Weiter geplant sind ein Verordnungsvorschlag zur konzertierten EU-Antwort auf Cyberattacken sowie ein EU-Rahmen für die freiwillige Zertifizierung von Geräten und Software. Der deutsche Bundesrat hatte im Dezember die Freiwilligkeit der Zertifizierung und auch den Verzicht auf Gewährleistungsregeln für Software im EU-Verordnungsentwurf angekreidet.
Qualitätsproblem im Software- und Hardwaremarkt
Der Chef des Bundesamts für Sicherheit in der Informationstechnik (BSI), Arne Schönbohm, forderte in einer Diskussionsrunde mit Gabriel, bestehende Zertifizierungssysteme wie das in die Jahre gekommende Sog-IS MRA und nationale Initiativen wie den deutsch-französischen Cloud-Standard C5 nicht zu vergessen. Die gerade mal 85 Arbeitsplätze in der ENISA – das BSI hat rund zehnmal so viele – reichten bei weitem nicht aus, meinte Schönbohm.
Gleichzeitig wies er die Idee eines staatlichen "Wetterdienstes" für Angriffe zurück. "Die Warnung vor Spectre gab es schon vor zwei Jahren auf einer Konferenz", sagte Schönbohm. Für ihn gibt es ein "riesiges Qualitätsproblem". Das BSI geht von insgesamt 600 Millionen für Malware anfällige Programmen aus, jeden Tag registriere die Behörde 280.000 neue Softwareprodukte. Es gelte, die Nachlässigkeit beim Verkauf sowie beim Kauf von Software und Hardware abzustellen: "Kaufen Sie ihr Smartphone nach Security-Gesichtspunkten?", fragte er.
Den Endkunden dürfe es aber nicht aufgebürdet werden, selbst Sicherheitsexperte im eigenen Netz zu werden – oder einzustellen, sagte Infineon-Chef Reinhard Ploss.

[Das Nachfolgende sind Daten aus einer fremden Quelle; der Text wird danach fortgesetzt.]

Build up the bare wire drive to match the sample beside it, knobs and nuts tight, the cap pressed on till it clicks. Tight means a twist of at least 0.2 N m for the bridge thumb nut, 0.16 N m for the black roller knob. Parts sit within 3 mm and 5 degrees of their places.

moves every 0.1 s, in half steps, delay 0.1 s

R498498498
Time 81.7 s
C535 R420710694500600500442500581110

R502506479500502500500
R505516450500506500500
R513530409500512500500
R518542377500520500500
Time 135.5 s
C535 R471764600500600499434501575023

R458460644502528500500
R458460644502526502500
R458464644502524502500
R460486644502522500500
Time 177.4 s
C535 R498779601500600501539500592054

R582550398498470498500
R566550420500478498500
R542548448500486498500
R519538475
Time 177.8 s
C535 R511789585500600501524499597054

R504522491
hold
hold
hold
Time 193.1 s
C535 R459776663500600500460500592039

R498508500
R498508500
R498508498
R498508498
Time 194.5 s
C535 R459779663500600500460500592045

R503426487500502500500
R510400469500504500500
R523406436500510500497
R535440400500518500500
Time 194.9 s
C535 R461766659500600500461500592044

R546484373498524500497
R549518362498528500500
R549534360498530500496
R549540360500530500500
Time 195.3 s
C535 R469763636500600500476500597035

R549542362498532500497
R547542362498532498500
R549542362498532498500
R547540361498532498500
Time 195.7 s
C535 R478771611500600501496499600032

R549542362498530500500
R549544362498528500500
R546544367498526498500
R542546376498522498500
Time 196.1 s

Er legte dem Regulierer nahe, einen besseren Netzwetterbericht zu erstellen und riet dazu, Sicherheit zum Standardfeature zu machen. Einen viel besseren Transfer der wissenschaftlichen Ansätze im Cybersecurity-Bereich empfahl Gabi Dreo Rodosek, Chefin des Forschungsinstituts CODE an der Hochschule der Bundeswehr, die gerade elf neue Professuren beruft.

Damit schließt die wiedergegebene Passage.